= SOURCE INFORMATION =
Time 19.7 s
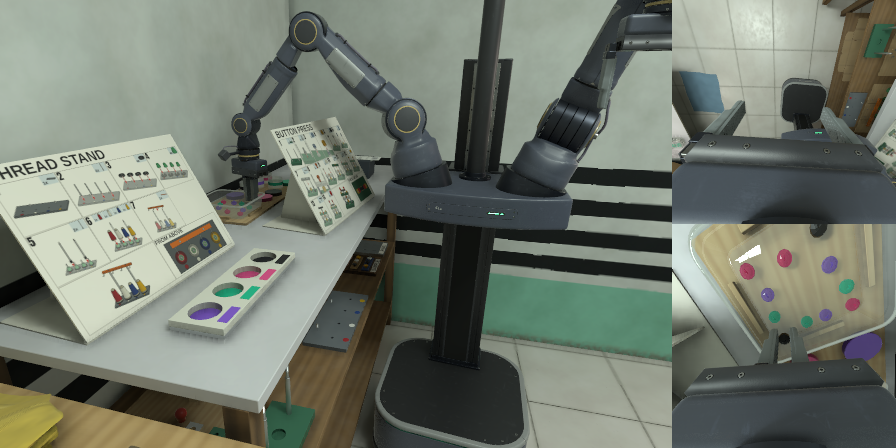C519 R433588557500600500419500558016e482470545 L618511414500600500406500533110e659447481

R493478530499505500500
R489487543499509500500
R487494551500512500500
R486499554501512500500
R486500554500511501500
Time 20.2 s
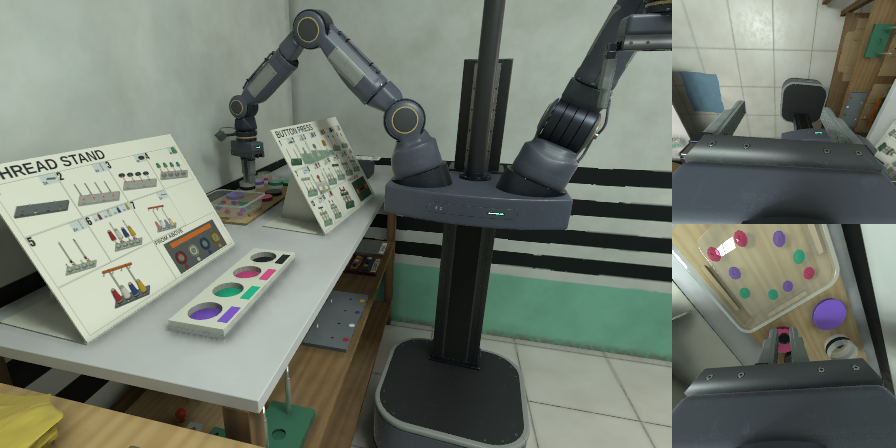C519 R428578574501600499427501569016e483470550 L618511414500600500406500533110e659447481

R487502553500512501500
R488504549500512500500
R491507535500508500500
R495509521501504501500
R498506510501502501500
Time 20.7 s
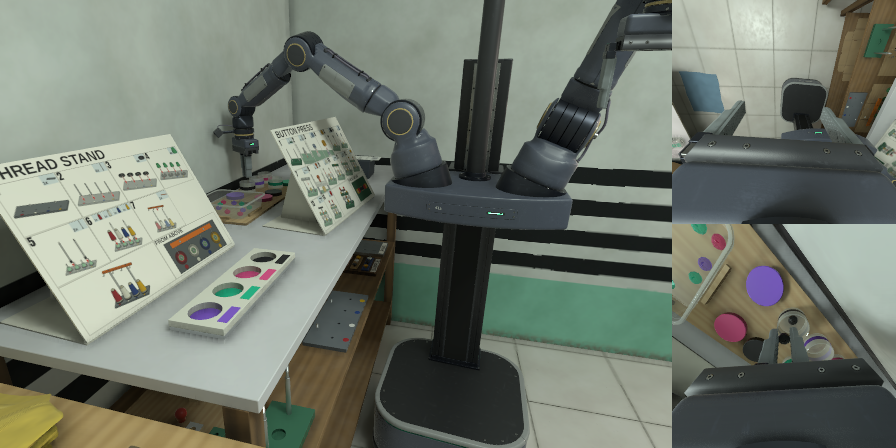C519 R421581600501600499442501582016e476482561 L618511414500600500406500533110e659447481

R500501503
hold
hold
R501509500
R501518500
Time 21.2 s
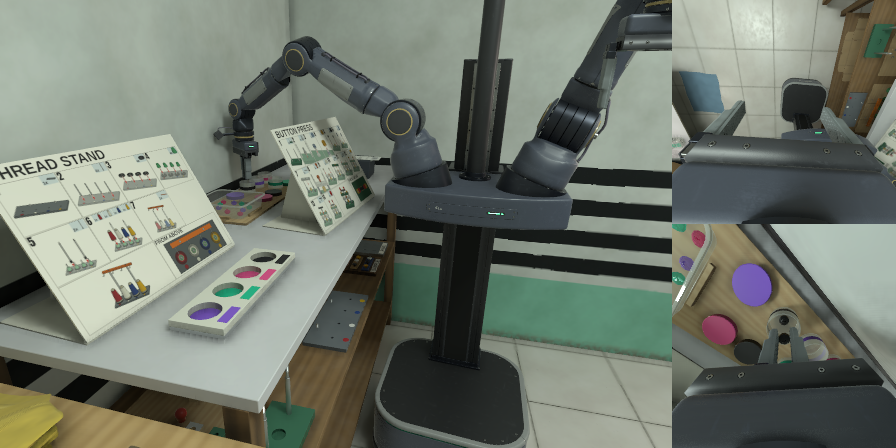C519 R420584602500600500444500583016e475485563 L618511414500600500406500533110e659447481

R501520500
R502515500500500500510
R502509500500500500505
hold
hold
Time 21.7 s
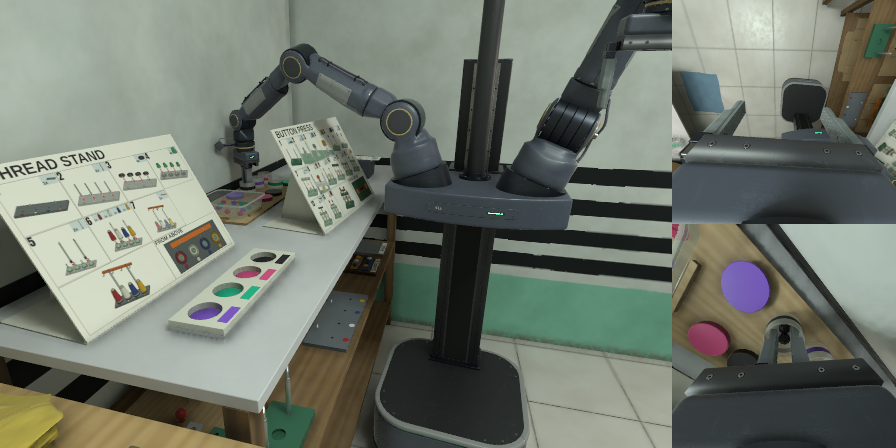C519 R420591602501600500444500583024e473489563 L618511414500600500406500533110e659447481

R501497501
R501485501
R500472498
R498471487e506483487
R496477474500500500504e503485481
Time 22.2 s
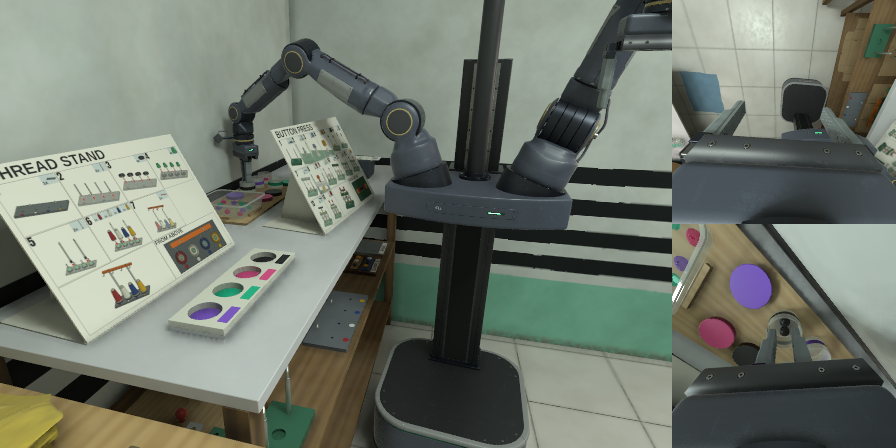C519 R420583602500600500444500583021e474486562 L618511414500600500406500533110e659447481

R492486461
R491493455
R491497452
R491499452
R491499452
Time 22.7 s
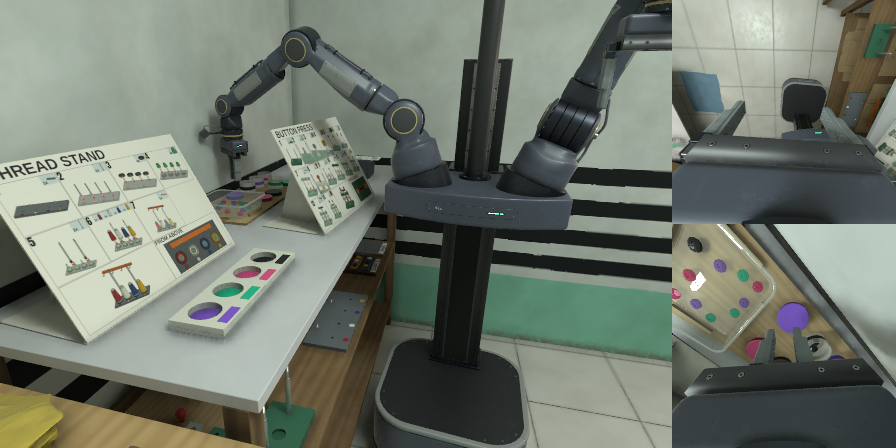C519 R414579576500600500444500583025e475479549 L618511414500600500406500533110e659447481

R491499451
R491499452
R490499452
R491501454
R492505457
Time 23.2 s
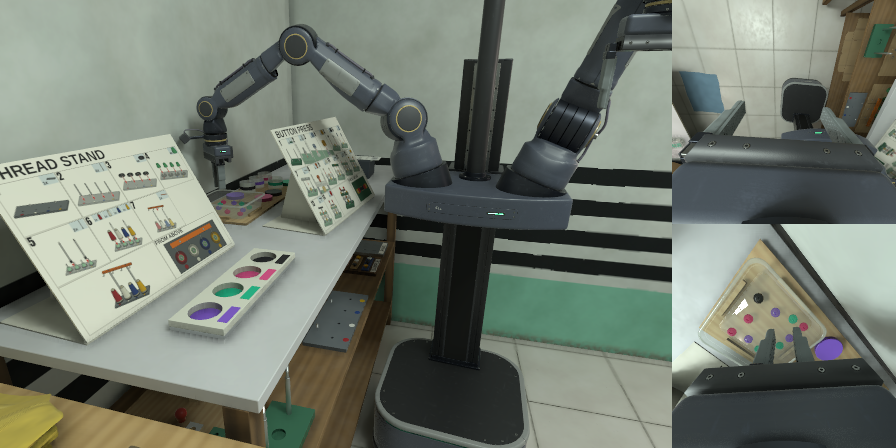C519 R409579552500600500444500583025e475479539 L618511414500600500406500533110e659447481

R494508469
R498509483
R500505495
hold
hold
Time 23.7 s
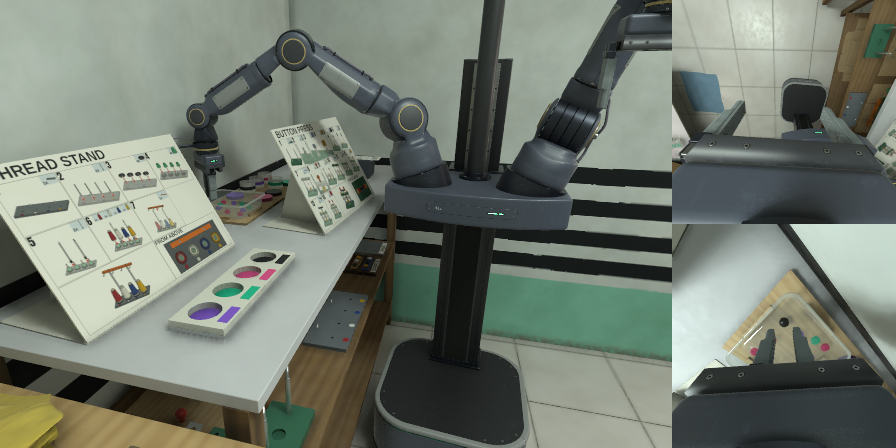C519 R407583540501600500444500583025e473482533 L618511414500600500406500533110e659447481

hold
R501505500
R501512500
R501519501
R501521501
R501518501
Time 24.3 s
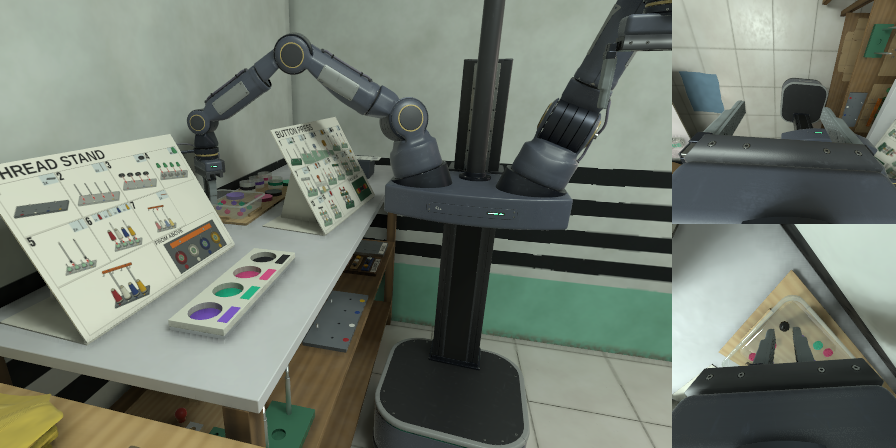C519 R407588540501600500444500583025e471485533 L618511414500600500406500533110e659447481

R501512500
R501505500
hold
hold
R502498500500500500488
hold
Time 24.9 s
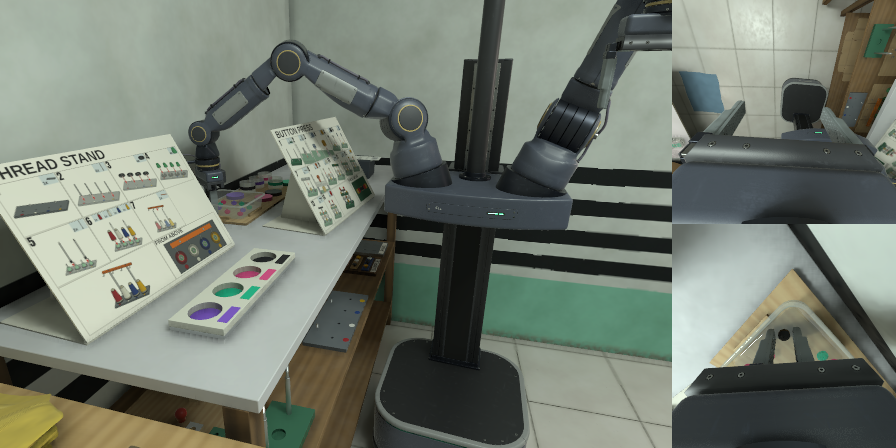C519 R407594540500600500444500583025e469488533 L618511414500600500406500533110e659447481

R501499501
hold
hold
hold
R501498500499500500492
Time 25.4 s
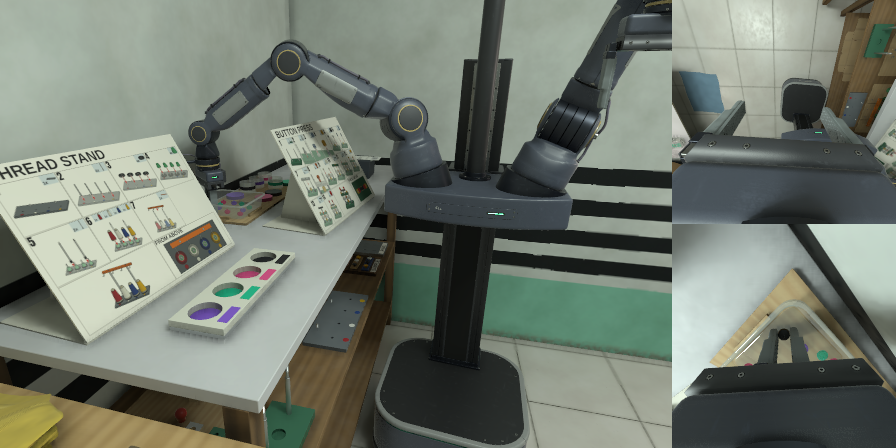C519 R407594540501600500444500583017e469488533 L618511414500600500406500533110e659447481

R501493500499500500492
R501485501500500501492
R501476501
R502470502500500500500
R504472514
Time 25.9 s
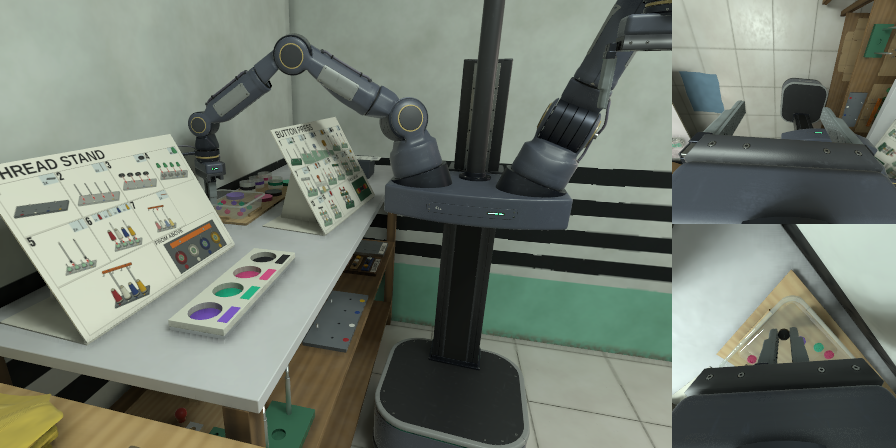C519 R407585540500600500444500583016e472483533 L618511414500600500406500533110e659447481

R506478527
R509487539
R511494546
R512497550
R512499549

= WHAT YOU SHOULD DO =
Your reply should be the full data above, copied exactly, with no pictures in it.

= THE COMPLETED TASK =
Time 19.7 s
C519 R433588557500600500419500558016e482470545 L618511414500600500406500533110e659447481

R493478530499505500500
R489487543499509500500
R487494551500512500500
R486499554501512500500
R486500554500511501500
Time 20.2 s
C519 R428578574501600499427501569016e483470550 L618511414500600500406500533110e659447481

R487502553500512501500
R488504549500512500500
R491507535500508500500
R495509521501504501500
R498506510501502501500
Time 20.7 s
C519 R421581600501600499442501582016e476482561 L618511414500600500406500533110e659447481

R500501503
hold
hold
R501509500
R501518500
Time 21.2 s
C519 R420584602500600500444500583016e475485563 L618511414500600500406500533110e659447481

R501520500
R502515500500500500510
R502509500500500500505
hold
hold
Time 21.7 s
C519 R420591602501600500444500583024e473489563 L618511414500600500406500533110e659447481

R501497501
R501485501
R500472498
R498471487e506483487
R496477474500500500504e503485481
Time 22.2 s
C519 R420583602500600500444500583021e474486562 L618511414500600500406500533110e659447481

R492486461
R491493455
R491497452
R491499452
R491499452
Time 22.7 s
C519 R414579576500600500444500583025e475479549 L618511414500600500406500533110e659447481

R491499451
R491499452
R490499452
R491501454
R492505457
Time 23.2 s
C519 R409579552500600500444500583025e475479539 L618511414500600500406500533110e659447481

R494508469
R498509483
R500505495
hold
hold
Time 23.7 s
C519 R407583540501600500444500583025e473482533 L618511414500600500406500533110e659447481

hold
R501505500
R501512500
R501519501
R501521501
R501518501
Time 24.3 s
C519 R407588540501600500444500583025e471485533 L618511414500600500406500533110e659447481

R501512500
R501505500
hold
hold
R502498500500500500488
hold
Time 24.9 s
C519 R407594540500600500444500583025e469488533 L618511414500600500406500533110e659447481

R501499501
hold
hold
hold
R501498500499500500492
Time 25.4 s
C519 R407594540501600500444500583017e469488533 L618511414500600500406500533110e659447481

R501493500499500500492
R501485501500500501492
R501476501
R502470502500500500500
R504472514
Time 25.9 s
C519 R407585540500600500444500583016e472483533 L618511414500600500406500533110e659447481

R506478527
R509487539
R511494546
R512497550
R512499549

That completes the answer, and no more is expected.